The utility will retire more than 3,000 MW of coal-fired generating capacity. A number of these units were already idled or scheduled for idling and/or retirement based on an agreement with the Environmental Protection Agency, TVA noted.
The retirements affect all five coal units at the Colbert Fossil Plant in Tuscumbia, Ala.; one of two operating coal units at Widows Creek Fossil Plant in Stevenson, Ala.; and two of three coal units at the Paradise Fossil Plant near Central City, Ky.
Paradise Unit 3, one of TVA’s largest coal units, will continue to operate.
TVA must respond immediately to challenging trends in lower power demand, a slow economy, uncertainty in commodity pricing, and tougher environmental requirements, particularly on air emissions, said TVA President and CEO Bill Johnson.
"This will support our focus on cleaner energy and bring additional, necessary balance into our portfolio for managing our current and projected load profile," Johnson told the board.
TVA said it conducted detailed analyses, including an environmental assessment, to review options for meeting stricter air quality regulations at the Paradise plant. Those options included installing additional emission controls on Units 1 and 2, building a new gas-fired generating plant at the site or taking no action.
Based on that review, the board approved the construction of a $1 billion gas-fired plant at the Paradise site. The two coal units at the site will be retired when the gas plant is available, TVA said.
The utility said the new plan does not affect TVA's 2014 budget and it moves the federal utility toward a more balanced generation fleet of about 40 percent nuclear, 20 percent coal, 20 percent natural gas and 20 percent hydro, renewables and energy efficiency.
"This more diversified portfolio will help TVA manage load growth and provide maximum flexibility," and is consistent with the range of options analyzed in the utility’s 2011 integrated resource plan, which is being updated now, TVA said.

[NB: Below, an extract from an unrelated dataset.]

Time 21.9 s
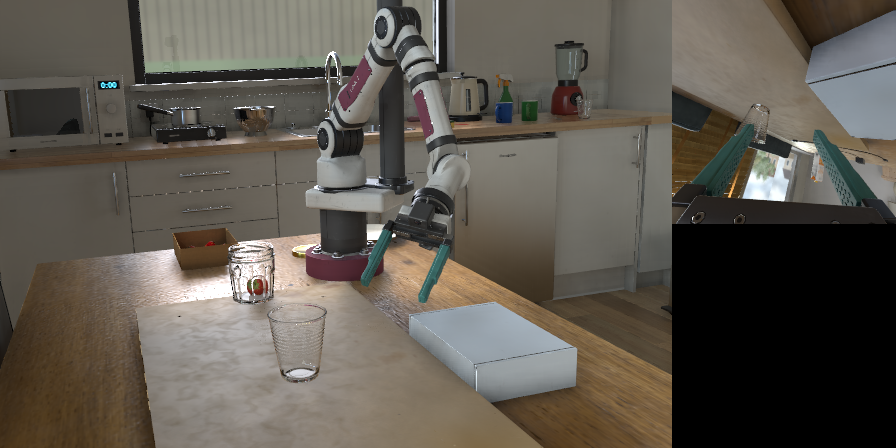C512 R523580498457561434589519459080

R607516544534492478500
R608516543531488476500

"These were difficult recommendations to make, as they directly impact our employees and communities," Johnson said. "But the plan is what’s best in terms of its positive impact on TVA’s rates, debt and the environment," and will bring the greatest benefit to the people of the Tennessee Valley, he said.
The board delegated authority to Johnson to establish a schedule for the coal unit retirements.
Environmental groups, including the Sierra Club, Southern Environmental Law Center, Earthjustice and the Southern Allilance for Clean Energy, immediately applauded TVA's plan to retire the coal-fired units.
"Today's announcement by TVA made clear that, as one of the largest utilities in the country, it is ready to back away even further from the use of dirty, outdated coal for electricity," the Sierra Club said.
"There is a demonstrated link between pollution and asthma in children," said Tiffany Schauer, exeuctive director of Our Children's Earth Foundation. Families in Alabama, Kentucky, North Carolina and Tennessee "can breathe a little easier" as a result of the TVA board's decision, she said.